Getto, G., & Labriola, J. T. (2019). IEEE Transactions on Professional Communication, 62(4), 385–397. https://doi.org/10.1109/TPC.2019.2946996

“Few frameworks exist for building content strategies around user-generated content. [The authors] present a framework for building content strategies that enable user participation in the development and delivery of content. . . . For this framework to be successfully implemented, this implementation team needs a working knowledge of user-generated content strategy, or the development of strategies for the creation, publication, and governance of useful, usable content that encourage user participation. The framework also requires an understanding of the relationship between content models and technologies. Finally, practitioners utilizing the framework must also understand the role of content moderation in facilitating development of user-generated content. . . . [The] framework for user-generated content strategy specifies three main practices: 1. Developing a content strategy that enables interactions among administrators, moderators, users, types of content, and technologies within a given network; 2. building content models within technologies so that all interactions flow seamlessly; and 3. using content moderation to ensure that users are empowered to contribute content while respecting quality guidelines. . . . Though there are challenges to facilitating user-generated content that unites organizational goals and user goals, the use of a framework like [this one] can benefit organizations that want to make user-generated content a core part of what they do.”

Lyn Gattis

Web design

WCAG 2.1 and the current state of web accessibility in libraries

Spina, C. (2019).

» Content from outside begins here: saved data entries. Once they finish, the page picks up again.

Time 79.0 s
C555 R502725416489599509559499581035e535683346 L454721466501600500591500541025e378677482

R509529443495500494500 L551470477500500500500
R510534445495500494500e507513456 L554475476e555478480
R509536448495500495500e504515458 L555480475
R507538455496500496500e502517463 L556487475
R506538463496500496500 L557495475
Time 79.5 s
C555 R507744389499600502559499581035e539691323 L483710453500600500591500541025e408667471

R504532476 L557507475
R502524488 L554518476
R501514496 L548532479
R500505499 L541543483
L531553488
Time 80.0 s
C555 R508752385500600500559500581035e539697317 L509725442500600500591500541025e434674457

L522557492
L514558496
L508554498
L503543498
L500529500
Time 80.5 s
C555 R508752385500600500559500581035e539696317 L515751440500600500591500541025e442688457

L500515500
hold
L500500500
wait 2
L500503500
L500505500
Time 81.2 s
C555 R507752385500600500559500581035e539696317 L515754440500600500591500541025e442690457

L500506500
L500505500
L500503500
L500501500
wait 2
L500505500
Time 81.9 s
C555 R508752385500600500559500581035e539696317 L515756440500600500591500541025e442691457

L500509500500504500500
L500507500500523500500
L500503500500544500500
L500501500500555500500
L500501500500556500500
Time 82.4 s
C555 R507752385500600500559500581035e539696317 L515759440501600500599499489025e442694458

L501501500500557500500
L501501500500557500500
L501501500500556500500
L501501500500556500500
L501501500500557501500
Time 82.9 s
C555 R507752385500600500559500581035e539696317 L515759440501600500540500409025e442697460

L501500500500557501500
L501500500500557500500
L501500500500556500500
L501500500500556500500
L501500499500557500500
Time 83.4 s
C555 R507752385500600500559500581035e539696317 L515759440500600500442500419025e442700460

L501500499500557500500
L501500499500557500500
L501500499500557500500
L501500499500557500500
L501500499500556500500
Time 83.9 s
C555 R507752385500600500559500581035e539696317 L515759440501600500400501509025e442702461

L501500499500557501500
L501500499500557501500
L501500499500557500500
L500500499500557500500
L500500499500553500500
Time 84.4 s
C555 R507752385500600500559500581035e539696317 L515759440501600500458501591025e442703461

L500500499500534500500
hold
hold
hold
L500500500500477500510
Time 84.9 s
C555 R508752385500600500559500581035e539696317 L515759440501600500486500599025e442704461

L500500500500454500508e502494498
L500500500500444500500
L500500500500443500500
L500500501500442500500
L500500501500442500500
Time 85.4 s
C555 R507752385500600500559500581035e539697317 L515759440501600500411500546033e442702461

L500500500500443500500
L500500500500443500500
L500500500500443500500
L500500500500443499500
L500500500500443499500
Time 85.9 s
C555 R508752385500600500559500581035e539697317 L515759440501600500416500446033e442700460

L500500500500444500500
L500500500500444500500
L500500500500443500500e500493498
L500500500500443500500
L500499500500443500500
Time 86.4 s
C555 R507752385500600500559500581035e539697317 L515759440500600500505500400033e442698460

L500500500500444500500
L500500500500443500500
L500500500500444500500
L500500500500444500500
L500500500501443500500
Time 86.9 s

Weave, 2(2). https://quod.lib.umich.edu/w/weave/12535642.0002.202?view=text;rgn=main

Many Web designers are familiar with the Web Content Accessibility Guidelines, which were updated in 2018 (WCAG 2.1). WCAG 2.1 guidelines are not required, not even under the Americans with Disabilities Act (ADA). This article focuses on how libraries can meet the needs of all users, but it encourages all designers to move toward more complete considerations of users with disabilities. “Ensuring the accessibility of web content is key to ensuring that users with disabilities have equal access to online information and services. However, . . . accessibility problems persist across the web, including in the online content created and shared by libraries. This article examines the new success criteria in the recently released WCAG 2.1, considers the opportunity they present for libraries to improve the user experience for users with a broad range of disabilities, and proposes steps to improve compliance with WCAG and online accessibility more broadly.” Of particular use for all Web developers is the author’s advice to “involve individuals with disabilities” and “who regularly use assistive technologies” in user experience testing.

Diana Fox Bentele

Writing

Recreating the scene: An investigation of police report writing

Yu, H., & Monas, N. (2019). Journal of Technical Writing and Communication, 50(1), 35–55. https://doi.org/10.1177/0047281618812441

“Police officers do a significant amount of high-stake writing in police reports, but report writing is given little attention in policy academies, and prevailing guidelines treat the task as a mechanical process of recording facts. As a result, officers are ill-prepared for this essential and inherently complex task. In this study, [the authors] interviewed officers to study what makes for a good police report. [The] findings reveal that police reports are goal-directed genre actions. This understanding peers through the positivist emphasis on factual details to emphasize the social function of police reports in the criminal justice system.”